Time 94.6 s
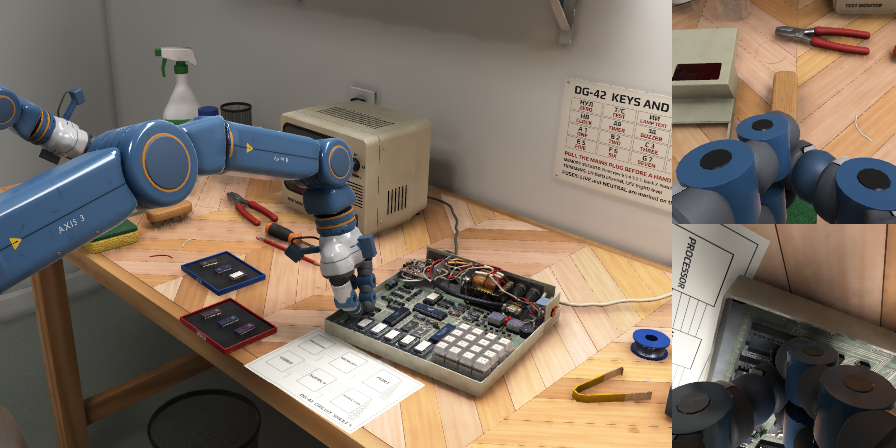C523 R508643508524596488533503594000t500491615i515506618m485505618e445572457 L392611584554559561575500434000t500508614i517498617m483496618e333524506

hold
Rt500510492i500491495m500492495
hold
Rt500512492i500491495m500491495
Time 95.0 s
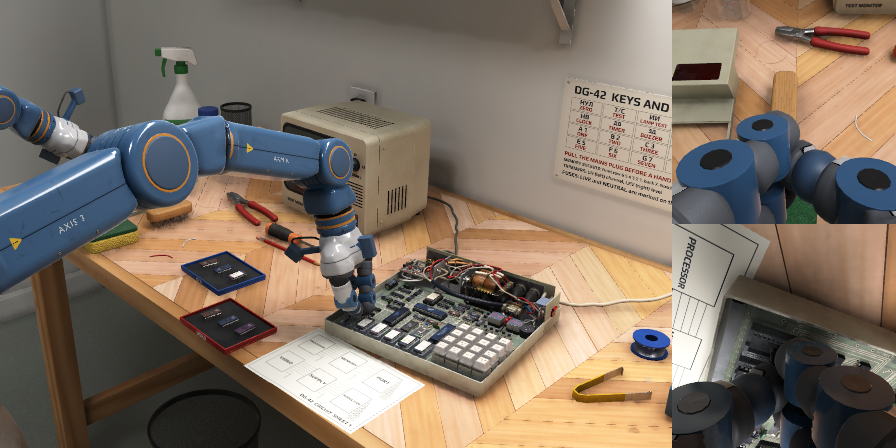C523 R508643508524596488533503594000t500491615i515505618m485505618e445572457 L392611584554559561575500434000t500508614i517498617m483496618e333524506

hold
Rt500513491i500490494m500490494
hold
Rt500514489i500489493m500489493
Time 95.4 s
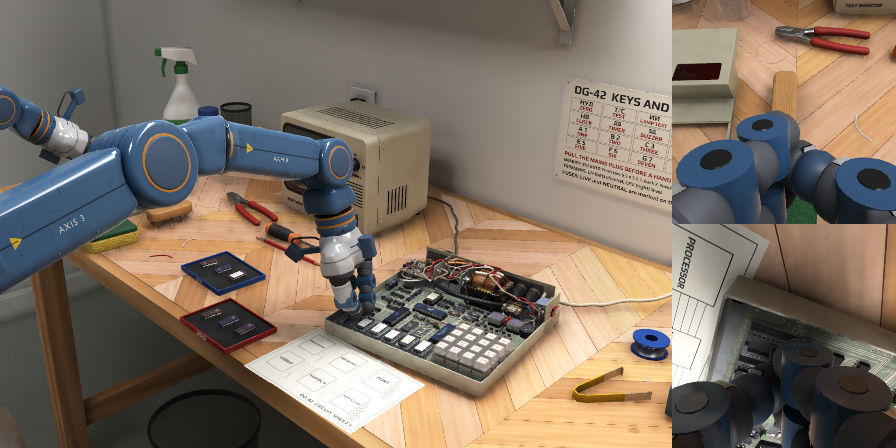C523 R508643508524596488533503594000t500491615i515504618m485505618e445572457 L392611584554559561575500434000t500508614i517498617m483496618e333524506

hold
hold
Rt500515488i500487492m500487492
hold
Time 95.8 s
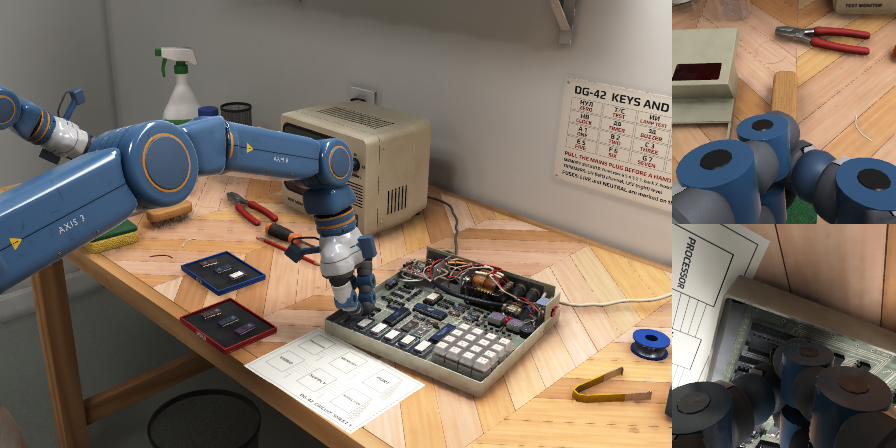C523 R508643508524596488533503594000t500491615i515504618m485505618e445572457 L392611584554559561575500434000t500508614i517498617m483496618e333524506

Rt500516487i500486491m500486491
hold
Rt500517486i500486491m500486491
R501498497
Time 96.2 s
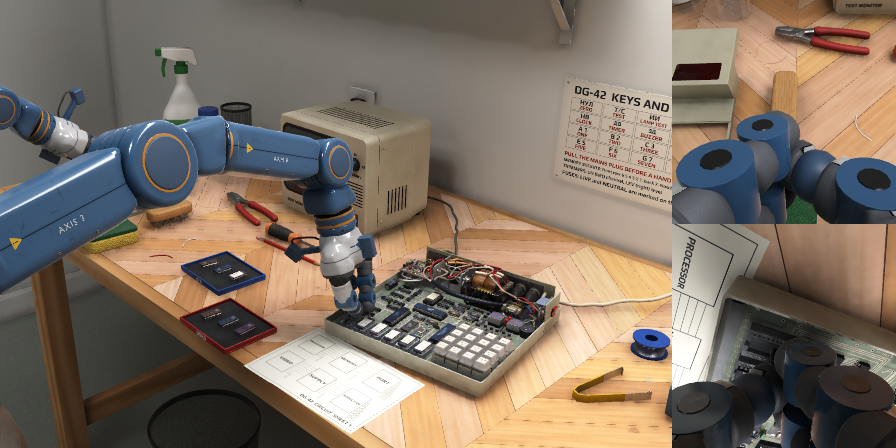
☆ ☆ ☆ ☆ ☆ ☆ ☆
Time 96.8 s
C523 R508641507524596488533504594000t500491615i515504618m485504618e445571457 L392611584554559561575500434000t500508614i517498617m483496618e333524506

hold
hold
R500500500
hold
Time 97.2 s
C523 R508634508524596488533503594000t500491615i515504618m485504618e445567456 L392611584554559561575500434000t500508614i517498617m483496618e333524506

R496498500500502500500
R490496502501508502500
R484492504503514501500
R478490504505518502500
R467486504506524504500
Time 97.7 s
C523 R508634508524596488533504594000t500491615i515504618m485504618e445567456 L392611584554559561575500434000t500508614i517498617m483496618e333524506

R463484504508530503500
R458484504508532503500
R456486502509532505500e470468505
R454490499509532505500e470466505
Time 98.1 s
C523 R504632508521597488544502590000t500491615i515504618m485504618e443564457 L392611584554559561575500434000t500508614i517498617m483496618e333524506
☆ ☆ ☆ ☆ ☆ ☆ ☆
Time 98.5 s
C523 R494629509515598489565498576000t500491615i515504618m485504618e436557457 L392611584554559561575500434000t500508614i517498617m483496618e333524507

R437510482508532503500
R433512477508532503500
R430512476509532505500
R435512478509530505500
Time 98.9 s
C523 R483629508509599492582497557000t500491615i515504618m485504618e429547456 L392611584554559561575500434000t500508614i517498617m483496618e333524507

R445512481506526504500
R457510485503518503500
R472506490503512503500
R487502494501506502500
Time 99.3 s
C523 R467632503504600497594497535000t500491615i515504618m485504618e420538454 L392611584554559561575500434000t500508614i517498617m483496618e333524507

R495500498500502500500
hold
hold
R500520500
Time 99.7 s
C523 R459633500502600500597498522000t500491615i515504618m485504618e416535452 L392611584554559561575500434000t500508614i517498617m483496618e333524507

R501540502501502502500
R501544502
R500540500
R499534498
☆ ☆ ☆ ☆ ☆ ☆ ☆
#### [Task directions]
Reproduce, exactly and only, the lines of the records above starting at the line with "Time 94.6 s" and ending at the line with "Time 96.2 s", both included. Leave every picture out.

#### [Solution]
Time 94.6 s
C523 R508643508524596488533503594000t500491615i515506618m485505618e445572457 L392611584554559561575500434000t500508614i517498617m483496618e333524506

hold
Rt500510492i500491495m500492495
hold
Rt500512492i500491495m500491495
Time 95.0 s
C523 R508643508524596488533503594000t500491615i515505618m485505618e445572457 L392611584554559561575500434000t500508614i517498617m483496618e333524506

hold
Rt500513491i500490494m500490494
hold
Rt500514489i500489493m500489493
Time 95.4 s
C523 R508643508524596488533503594000t500491615i515504618m485505618e445572457 L392611584554559561575500434000t500508614i517498617m483496618e333524506

hold
hold
Rt500515488i500487492m500487492
hold
Time 95.8 s
C523 R508643508524596488533503594000t500491615i515504618m485505618e445572457 L392611584554559561575500434000t500508614i517498617m483496618e333524506

Rt500516487i500486491m500486491
hold
Rt500517486i500486491m500486491
R501498497
Time 96.2 s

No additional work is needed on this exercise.